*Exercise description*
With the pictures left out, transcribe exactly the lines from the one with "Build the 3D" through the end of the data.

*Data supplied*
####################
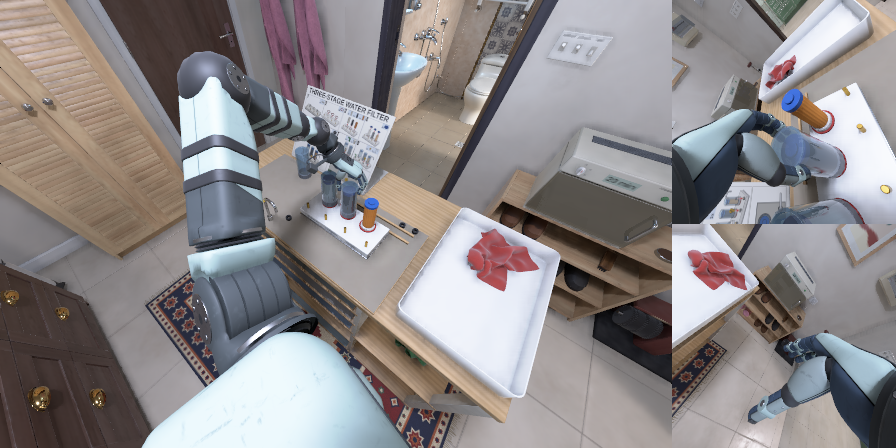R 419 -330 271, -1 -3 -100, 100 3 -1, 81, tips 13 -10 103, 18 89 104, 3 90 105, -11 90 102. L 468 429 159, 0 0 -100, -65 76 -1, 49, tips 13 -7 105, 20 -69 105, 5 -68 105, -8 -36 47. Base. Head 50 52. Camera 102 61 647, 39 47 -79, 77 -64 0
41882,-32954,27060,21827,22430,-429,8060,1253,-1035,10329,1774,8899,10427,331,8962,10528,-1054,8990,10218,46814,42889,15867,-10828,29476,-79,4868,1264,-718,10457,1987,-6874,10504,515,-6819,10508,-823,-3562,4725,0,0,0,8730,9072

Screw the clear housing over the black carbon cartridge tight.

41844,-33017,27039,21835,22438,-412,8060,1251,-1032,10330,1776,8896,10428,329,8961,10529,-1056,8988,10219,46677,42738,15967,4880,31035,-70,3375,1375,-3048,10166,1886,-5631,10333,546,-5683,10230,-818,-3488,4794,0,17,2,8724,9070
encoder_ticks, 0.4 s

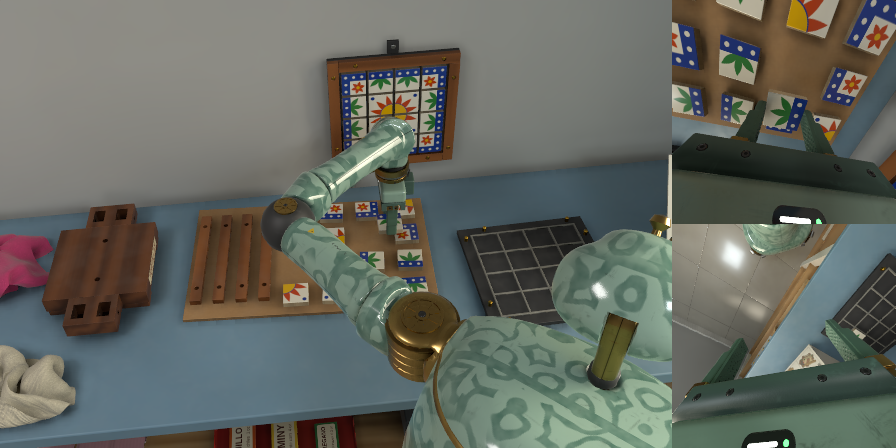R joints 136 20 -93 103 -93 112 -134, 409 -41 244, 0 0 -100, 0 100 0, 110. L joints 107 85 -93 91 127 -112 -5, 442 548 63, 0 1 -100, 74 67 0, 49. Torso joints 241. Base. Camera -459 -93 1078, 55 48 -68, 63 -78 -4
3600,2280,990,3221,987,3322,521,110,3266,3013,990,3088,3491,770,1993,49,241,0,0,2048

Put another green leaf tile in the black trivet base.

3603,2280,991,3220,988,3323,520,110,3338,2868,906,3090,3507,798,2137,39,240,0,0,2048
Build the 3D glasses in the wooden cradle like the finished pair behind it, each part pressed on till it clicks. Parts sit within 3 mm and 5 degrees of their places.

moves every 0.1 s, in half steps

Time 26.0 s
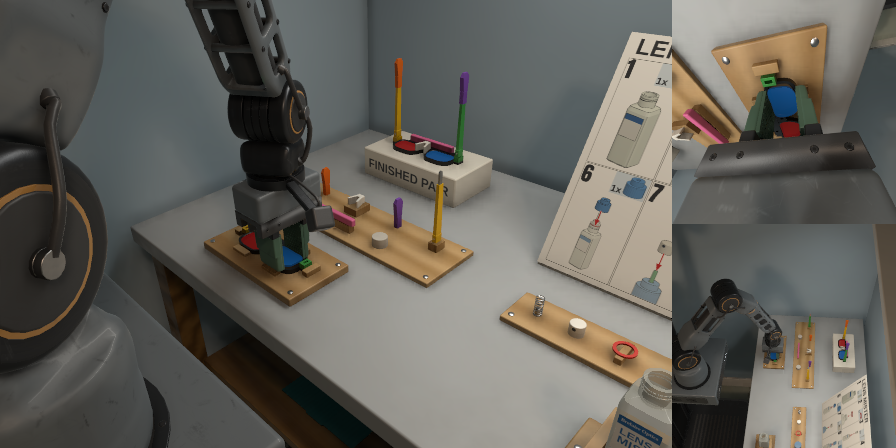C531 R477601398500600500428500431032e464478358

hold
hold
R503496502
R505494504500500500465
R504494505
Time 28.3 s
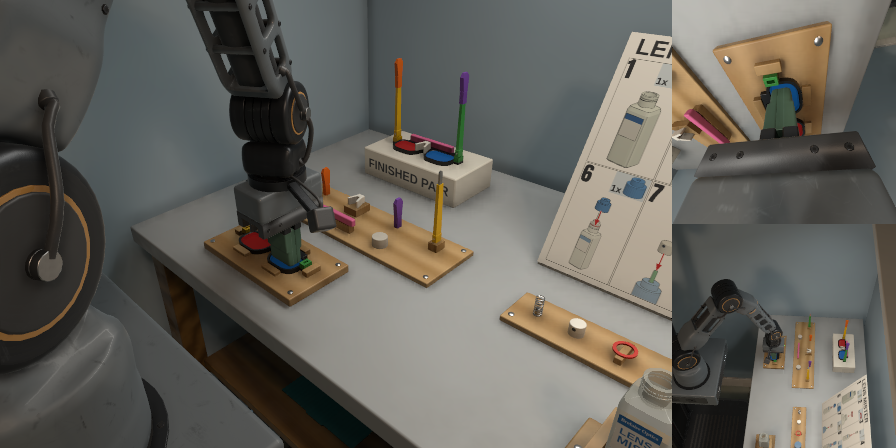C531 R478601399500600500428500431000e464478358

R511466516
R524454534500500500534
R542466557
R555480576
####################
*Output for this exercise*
Build the 3D glasses in the wooden cradle like the finished pair behind it, each part pressed on till it clicks. Parts sit within 3 mm and 5 degrees of their places.

moves every 0.1 s, in half steps

Time 26.0 s
C531 R477601398500600500428500431032e464478358

hold
hold
R503496502
R505494504500500500465
R504494505
Time 28.3 s
C531 R478601399500600500428500431000e464478358

R511466516
R524454534500500500534
R542466557
R555480576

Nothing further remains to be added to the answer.